Heidi me mostró algunos detalles técnicos sobre la casa y sus alrededores y me recordó que la llamara en cualquier momento si tenía preguntas o inquietudes.

Fue una tarde agradable y soleada, y me sentí muy bien al sostener las llaves de mi nuevo hogar, viendo a Heidi alejarse. Me volví hacia la casa y me imaginé el tipo de muebles que quería en el porche delantero, cuando escuché un chillido detrás de mí.

—Mira, mami, es el doctor Edward.

Había tratado a varias docenas de niños en los últimos tres días, pero solo una se había referido a mí con ese nombre. Curiosamente, me di la vuelta y, al otro lado de la calle, vi a Maddie sosteniendo la mano de su madre, saltando de emoción.

—Hola —saludé, dirigiéndome hacia ellas.

—Hola —respondió Bella, inclinando la cabeza hacia un lado con una sonrisa inquisitiva—. Tu acoso está asumiendo unas proporciones impactantes.

Me reí en voz alta.

—Oh, esta es una sincera coincidencia. Mi agente de bienes raíces me mostró la casa y era exactamente lo que estaba buscando.

—¿Así que compraste la antigua casa de Hanson? Felicitaciones. Definitivamente está en excelentes condiciones. Fiona y Max siempre la cuidaron excepcionalmente. Y el patio trasero es para morirse. Fueron vecinos maravillosos. Sin embargo, me alegra que se mudaran más cerca de sus hijos —habló Bella animadamente, gesticulando hacia mi casa.

¿Acababa de decir vecinos? Eso tenía que significar que vivían cerca.

—Trataré de tener siempre suficientes huevos, azúcar y harina por si alguna vez necesitas pedir algo prestado. Pero si me quedara sin algo, ¿dónde puedo encontrar una reserva?

Con ganas de saber cuál era la casa de ellas, esperé a que Bella respondiera, pero Maddie se adelantó.

—Doctor Edward, ¡vivimos justo enfrente de usted! —Señaló detrás de ella a la bonita casa amarilla de dos pisos en medio de un patio muy cuidado—. Mami, ahora ya no necesitamos ir a la consulta. El doctor Edward puede curarme aquí. —Su radiante sonrisa era contagiosa, y tenía miedo de que, si alguna vez me pedía algo, no podría decirle que no.

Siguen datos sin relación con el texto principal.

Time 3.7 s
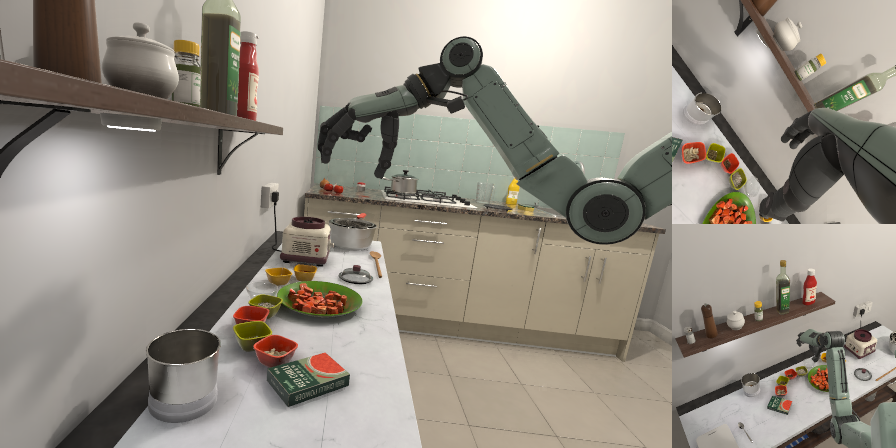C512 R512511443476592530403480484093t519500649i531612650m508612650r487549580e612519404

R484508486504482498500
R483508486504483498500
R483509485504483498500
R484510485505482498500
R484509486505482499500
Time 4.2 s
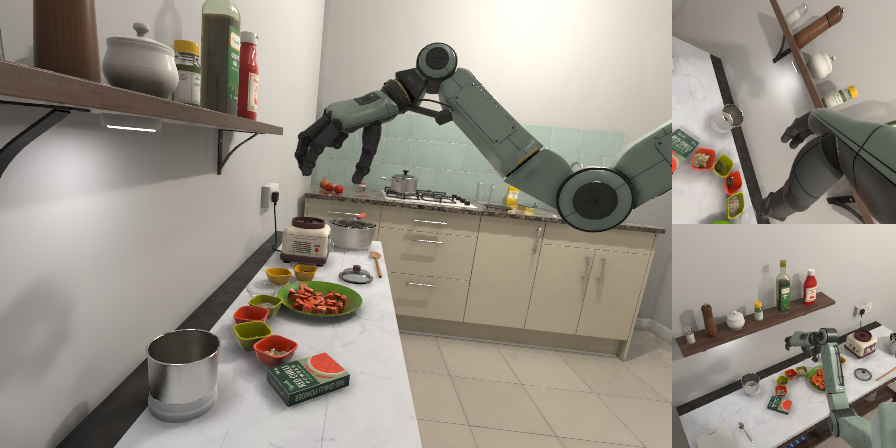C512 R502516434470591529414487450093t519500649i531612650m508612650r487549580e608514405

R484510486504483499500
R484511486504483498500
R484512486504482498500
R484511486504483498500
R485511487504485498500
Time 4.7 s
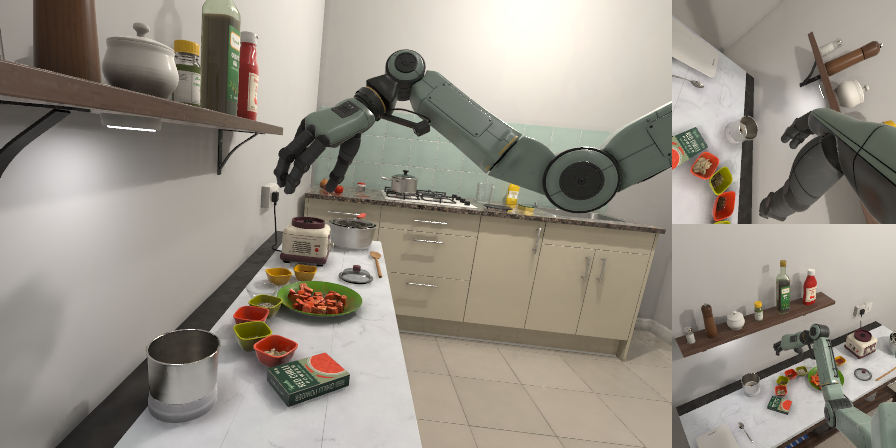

—Cariño, esta es la casa del doctor Edward. Cuando está aquí, no trabaja —le dijo Bella a su hija, haciendo que la cara de Maddie decayera un poco.

No podía permitir eso.

—Lo prometo, haré una excepción por ti, Maddie. —Le guiñé un ojo

Con su sonrisa completamente devuelta, Maddie se dirigió a su madre.

—Mamá, ¿puede el doctor Edward venir al patio de juegos con nosotras? Si no le mostramos el camino, él no sabrá a dónde ir cuando quiera columpiarse o jugar en la arena.

Bella comenzó a explicarle a Maddie que seguramente tenía otras cosas que hacer, y las tenía. Sin embargo, la interrumpí, pidiéndole a Maddie que liderara el camino.

—No tienes que hacer esto —susurró Bella, mientras seguíamos los rizos que saltaban delante de nosotros.

Sonreí para tranquilizarla y respondí:

—Lo sé. Quiero hacerlo. Después de todo, soy nuevo en este vecindario y en la ciudad en general. Como Maddie señaló, ¿cómo sabría a dónde ir si quiero columpiarme o jugar en la arena?

Caminamos a la par en silencio durante un par de minutos hasta que Bella habló.

—Entonces, eres el nuevo médico de la ciudad. ¿Qué te hizo mudarte aquí? Port Angeles no es realmente el sueño de todos.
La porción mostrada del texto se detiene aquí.